Prompt-Tuning Decision Transformer with Preference Ranking

Original Paper: https://arxiv.org/abs/2305.09648

By: Shengchao Hu, Li Shen, Ya Zhang, Dacheng Tao

Abstract:

Prompt-tuning has emerged as a promising method for adapting pre-trained models to downstream tasks or aligning with human preferences. Prompt learning is widely used in NLP but has limited applicability to RL due to the complex physical meaning and environment-specific information contained within RL prompts. These factors require supervised learning to imitate the demonstrations and may result in a loss of meaning after learning. Additionally, directly extending prompt-tuning approaches to RL is challenging because RL prompts guide agent behavior based on environmental modeling and analysis, rather than filling in missing information, making it unlikely that adjustments to the prompt format for downstream tasks, as in NLP, can yield significant improvements. In this work, we propose the Prompt-Tuning DT algorithm to address these challenges by using trajectory segments as prompts to guide RL agents in acquiring environmental information and optimizing prompts via black-box tuning to enhance their ability to contain more relevant information, thereby enabling agents to make better decisions. Our approach involves randomly sampling a Gaussian distribution to fine-tune the elements of the prompt trajectory and using preference ranking function to find the optimization direction, thereby providing more informative prompts and guiding the agent towards specific preferences in the target environment. Extensive experiments show that with only 0.03% of the parameters learned, Prompt-Tuning DT achieves comparable or even better performance than full-model fine-tuning in low-data scenarios. Our work contributes to the advancement of prompt-tuning approaches in RL, providing a promising direction for optimizing large RL agents for specific preference tasks.

Summary Notes

Harnessing Prompt-Tuning in Reinforcement Learning: A Simplified Overview

The world of artificial intelligence (AI) is constantly evolving, with pre-trained large-scale models (PLMs) making significant strides in natural language processing (NLP).

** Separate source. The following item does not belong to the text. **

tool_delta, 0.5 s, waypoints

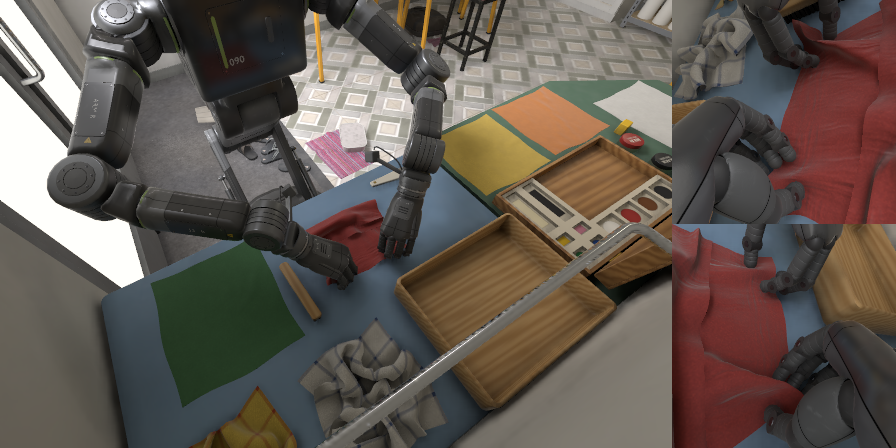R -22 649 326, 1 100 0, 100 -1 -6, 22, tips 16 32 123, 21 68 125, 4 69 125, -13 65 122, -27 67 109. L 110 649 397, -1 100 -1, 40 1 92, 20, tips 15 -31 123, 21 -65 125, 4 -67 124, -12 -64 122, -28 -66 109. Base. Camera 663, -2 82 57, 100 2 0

Yet, applying these advances to reinforcement learning (RL) brings about unique challenges. This blog explores an innovative solution: the integration of prompt-tuning into RL through the Prompt-Tuning Decision Transformer (Prompt-Tuning DT).

Introduction: Merging NLP Techniques with RL

Prompt-tuning, a method that tweaks prompts to guide model behavior while keeping its core unchanged, has proven effective in NLP.

Transferring this method to RL isn't straightforward, as RL's decision-making based on environmental feedback differs from NLP's task structure. The introduction of Prompt-Tuning DT is a pivotal effort to bridge this gap.

The Innovative Approach: Prompt-Tuning DT

The Prompt-Tuning DT introduces a novel method for RL by using trajectory segments as prompts. This approach encompasses:

• Trajectory Segments as Prompts: Utilizing past experiences as prompts enables the model to make decisions based on similar past situations.
• Gaussian Distribution Sampling: This technique efficiently explores the space of possible trajectories, identifying the most promising ones for success.
• Preference Ranking for Optimization: By ranking trajectories according to their performance, the model refines its decision-making over time.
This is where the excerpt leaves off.